Game theory (as laid out in chapter 1) models agents interacting with each other, in pairs or in larger groups, with a fixed set of moves available to them. (Sigmund mostly deals with two-player games, but this is just for simplicity.) An agent — Alice, say — has a "strategy" that tells her what move to make at each step in the game, in response to another agent's moves and to the state of the external world (if the model admits that the latter exists). Alice's coplayer — Bob, say — also has a strategy, and together the two strategies determine the outcome of the game. At its end, Alice and Bob each get a "payoff", according to a function that depends on the moves both have made. Their strategies are in equilibrium if neither of them could increase their payoff by changing their moves unilaterally.

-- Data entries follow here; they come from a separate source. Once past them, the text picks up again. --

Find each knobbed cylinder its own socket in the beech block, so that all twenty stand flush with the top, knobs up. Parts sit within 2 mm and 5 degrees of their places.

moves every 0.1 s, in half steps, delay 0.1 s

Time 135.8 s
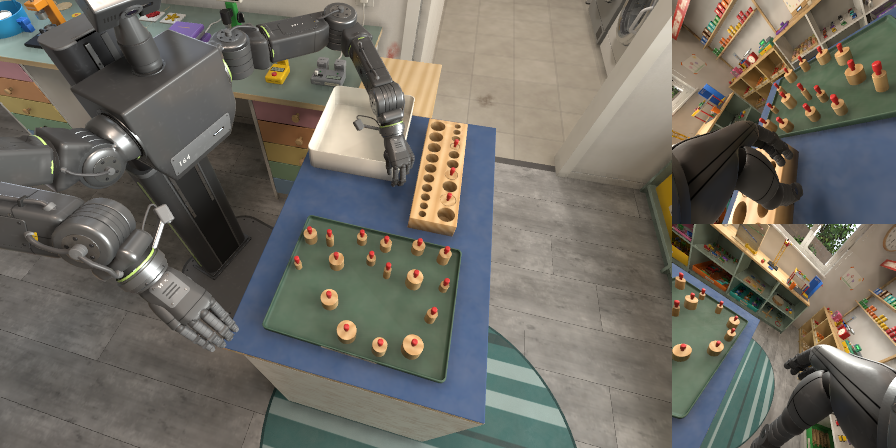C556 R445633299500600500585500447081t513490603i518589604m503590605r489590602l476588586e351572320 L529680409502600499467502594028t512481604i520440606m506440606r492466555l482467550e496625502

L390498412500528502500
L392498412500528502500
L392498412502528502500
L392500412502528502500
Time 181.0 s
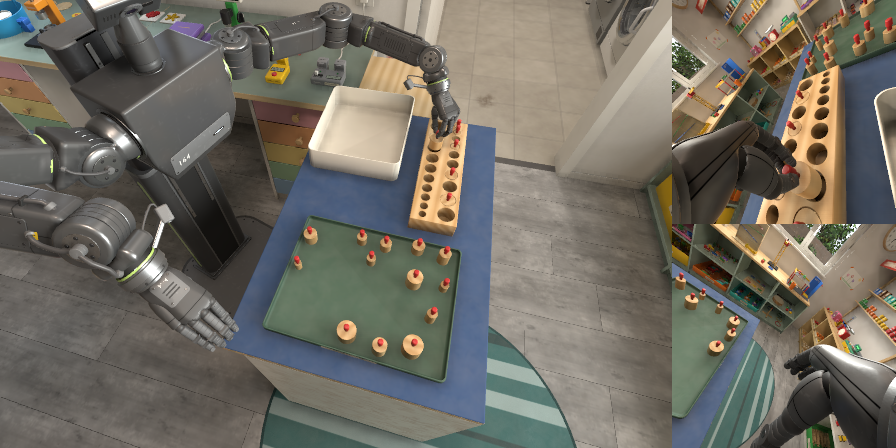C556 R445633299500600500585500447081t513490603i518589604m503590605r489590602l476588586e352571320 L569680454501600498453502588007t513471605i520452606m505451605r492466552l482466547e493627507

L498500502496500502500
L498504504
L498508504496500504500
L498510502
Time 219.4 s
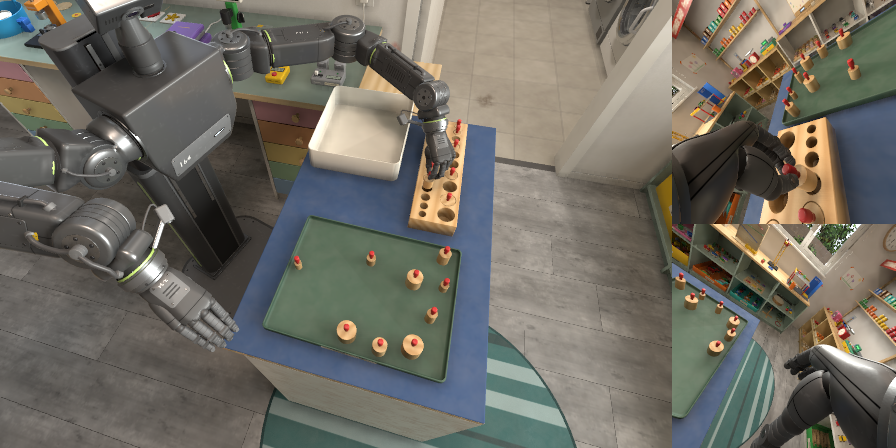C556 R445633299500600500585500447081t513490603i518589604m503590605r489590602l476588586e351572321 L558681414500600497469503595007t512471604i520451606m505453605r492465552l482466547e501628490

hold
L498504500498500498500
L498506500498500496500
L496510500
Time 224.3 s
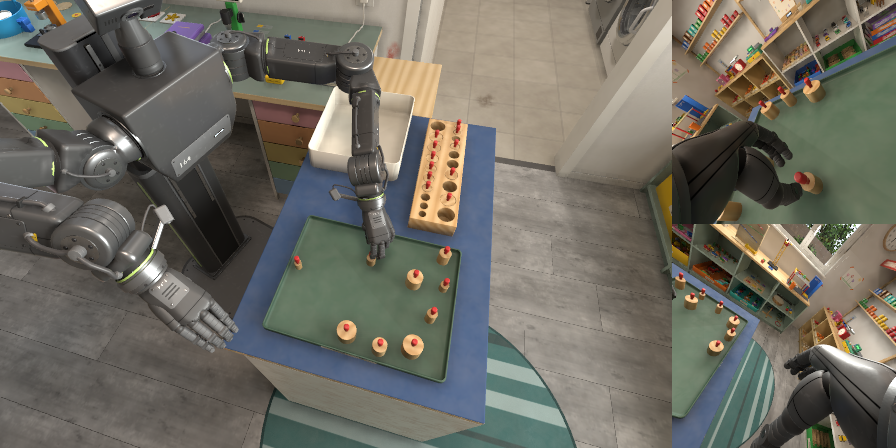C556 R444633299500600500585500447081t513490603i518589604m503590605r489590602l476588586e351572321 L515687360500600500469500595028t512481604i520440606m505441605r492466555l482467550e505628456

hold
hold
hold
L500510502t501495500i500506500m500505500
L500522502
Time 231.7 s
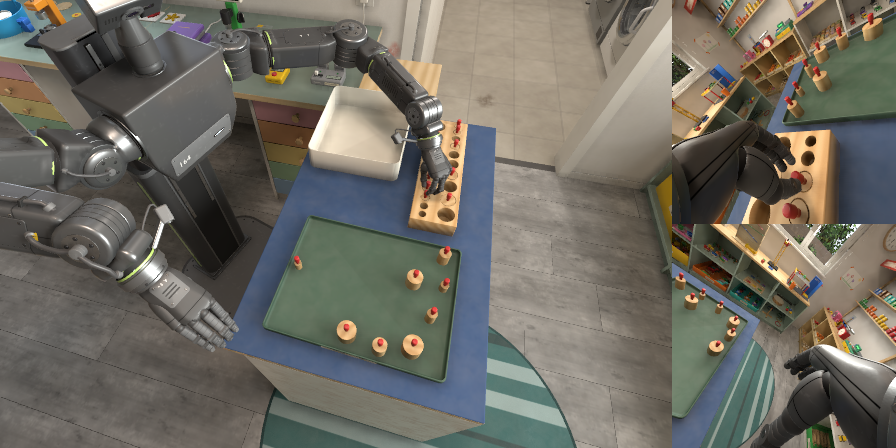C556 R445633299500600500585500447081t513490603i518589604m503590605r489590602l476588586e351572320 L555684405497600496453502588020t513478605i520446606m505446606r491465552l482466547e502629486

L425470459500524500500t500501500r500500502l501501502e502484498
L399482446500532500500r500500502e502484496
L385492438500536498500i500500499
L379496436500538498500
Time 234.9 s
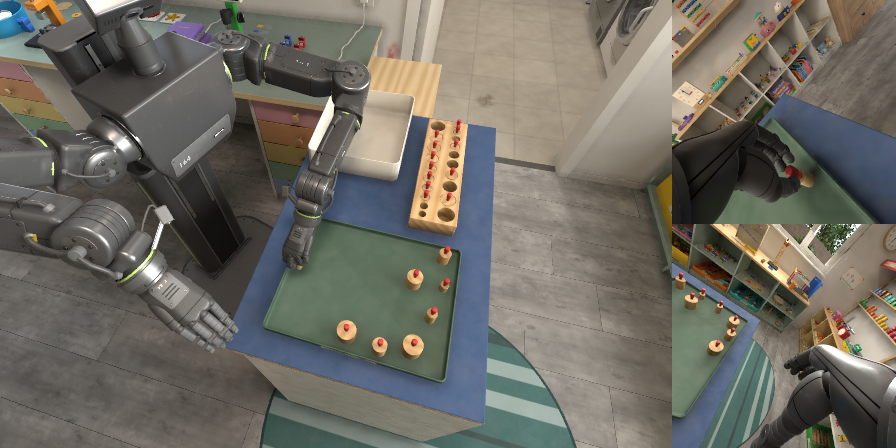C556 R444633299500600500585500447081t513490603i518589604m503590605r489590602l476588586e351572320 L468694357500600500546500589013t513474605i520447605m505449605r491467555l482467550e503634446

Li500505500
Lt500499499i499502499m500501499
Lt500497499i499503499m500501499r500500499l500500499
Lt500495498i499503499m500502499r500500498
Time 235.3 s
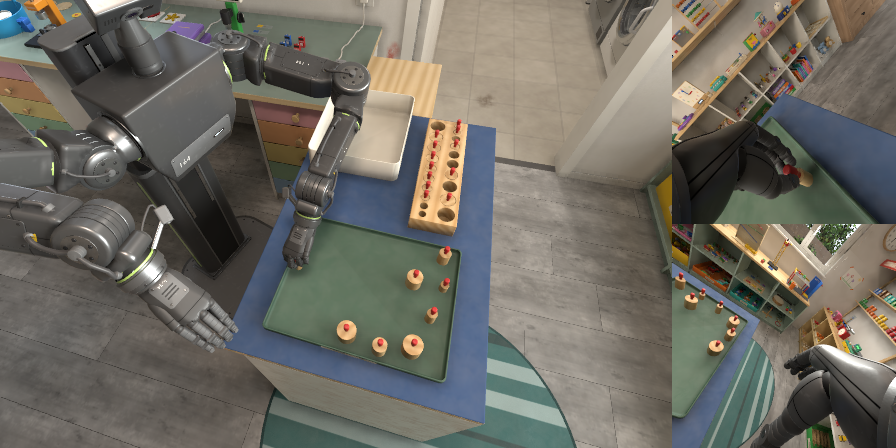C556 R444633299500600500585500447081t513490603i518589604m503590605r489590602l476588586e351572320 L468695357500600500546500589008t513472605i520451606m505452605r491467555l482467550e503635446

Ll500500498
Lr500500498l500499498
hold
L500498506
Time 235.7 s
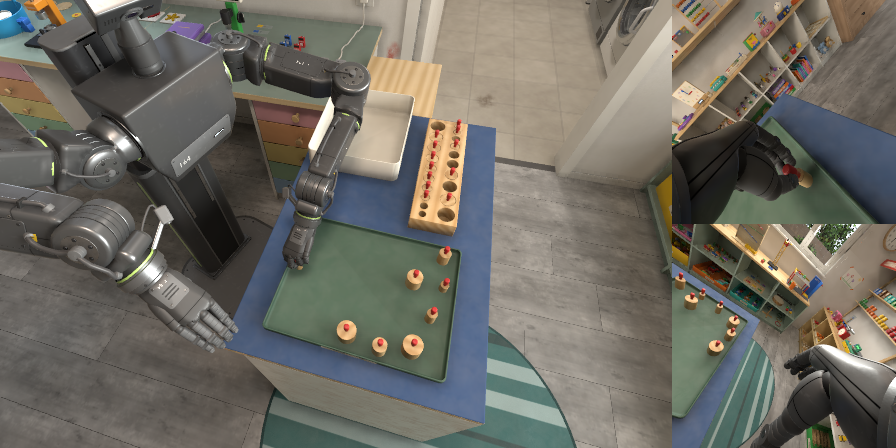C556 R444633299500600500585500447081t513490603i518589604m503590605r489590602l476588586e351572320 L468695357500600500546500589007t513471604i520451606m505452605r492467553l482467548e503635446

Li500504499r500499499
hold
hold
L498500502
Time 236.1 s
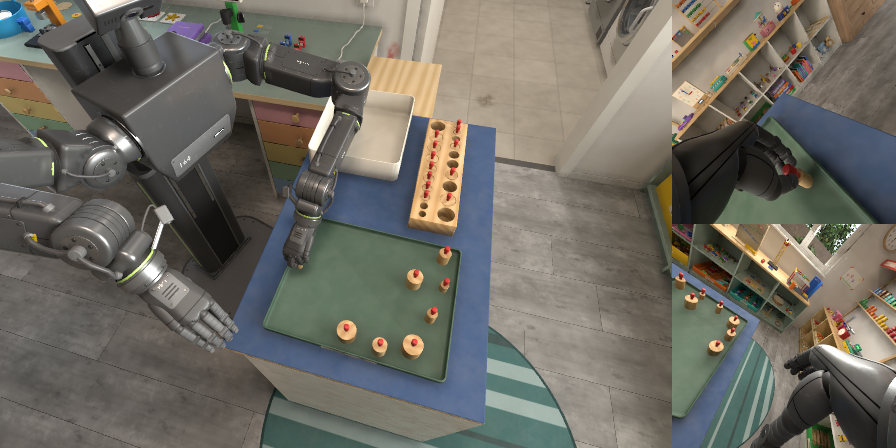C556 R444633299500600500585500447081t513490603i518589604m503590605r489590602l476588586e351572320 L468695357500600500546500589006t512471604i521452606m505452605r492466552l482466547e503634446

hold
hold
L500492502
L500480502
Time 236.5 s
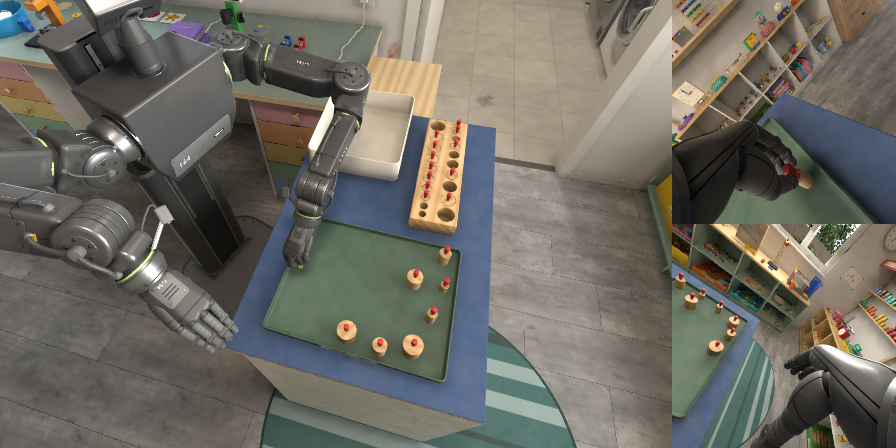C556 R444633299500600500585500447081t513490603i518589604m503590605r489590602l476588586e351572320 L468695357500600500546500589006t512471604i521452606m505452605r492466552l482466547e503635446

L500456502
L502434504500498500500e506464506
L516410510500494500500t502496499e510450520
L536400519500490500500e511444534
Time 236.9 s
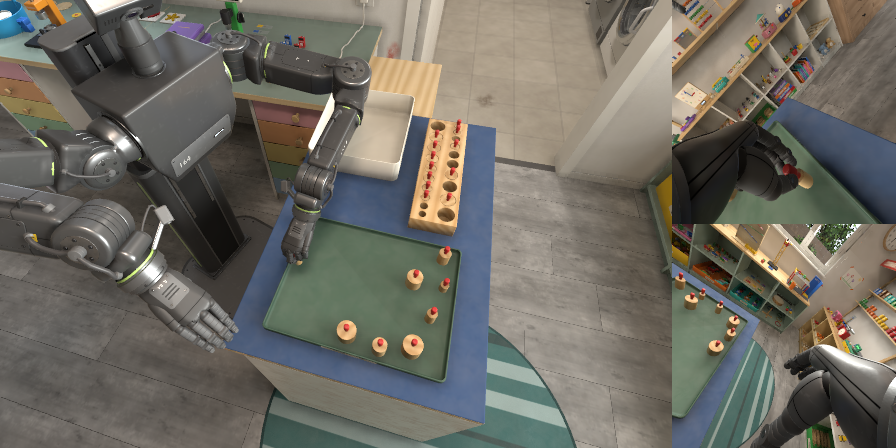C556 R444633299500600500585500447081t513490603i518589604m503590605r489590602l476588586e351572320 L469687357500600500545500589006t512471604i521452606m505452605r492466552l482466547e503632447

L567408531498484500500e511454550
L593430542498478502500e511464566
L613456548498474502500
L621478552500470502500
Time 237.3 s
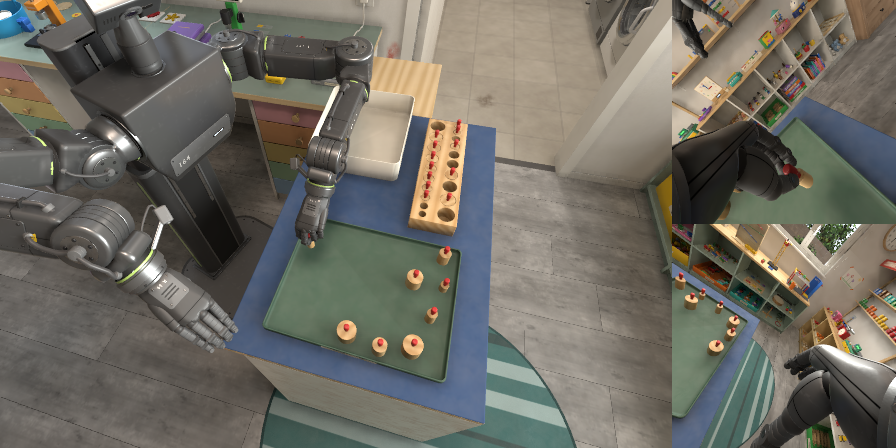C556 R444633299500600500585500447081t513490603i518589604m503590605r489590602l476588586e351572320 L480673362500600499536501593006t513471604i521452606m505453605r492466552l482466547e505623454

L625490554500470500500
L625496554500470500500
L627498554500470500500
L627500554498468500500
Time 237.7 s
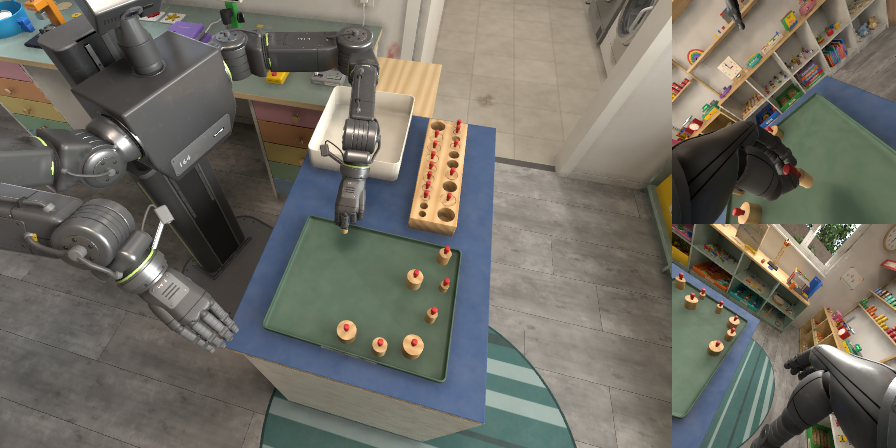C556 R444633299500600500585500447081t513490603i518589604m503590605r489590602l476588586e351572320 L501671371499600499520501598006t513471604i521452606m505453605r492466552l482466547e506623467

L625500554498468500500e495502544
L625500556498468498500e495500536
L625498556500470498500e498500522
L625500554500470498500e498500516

Basic economics courses lead one to expect that there will be only one equilibrium and that it will be optimal for everyone. The games of relevance to the evolution of cooperation, however, are "social dilemmas", where this expectation fails. Sometimes the problem is that the equilibrium is optimal for no one. Imagine that Alice and Bob are two bandits, who can either "cooperate" in robbing villages and caravans, or "defect" by turning on each other. If they both cooperate, each will take $1,000; if they both defect, neither can steal effectively and they'll get $0. But suppose that if Alice cooperates and Bob defects by turning on her, he will get $2,000 and she will lose $500 — and vice versa. Then regardless of what Alice does, Bob will be better off defecting. So by symmetry, the only way to achieve equilibrium is for both of them to defect — even though they'd both be better off, in purely selfish terms, if they both cooperated. When this type of problem was first posed at the RAND Corporation in the early 1950s, it was framed as prisoners being offered the chance to turn state's witness, so it is still called the "prisoners' dilemma", and it is the archetype of many cooperation problems. A multiperson version of it is the public goods game, in which something like an open park is shared equally among all participants, no matter how much each of them has contributed to its creation or upkeep.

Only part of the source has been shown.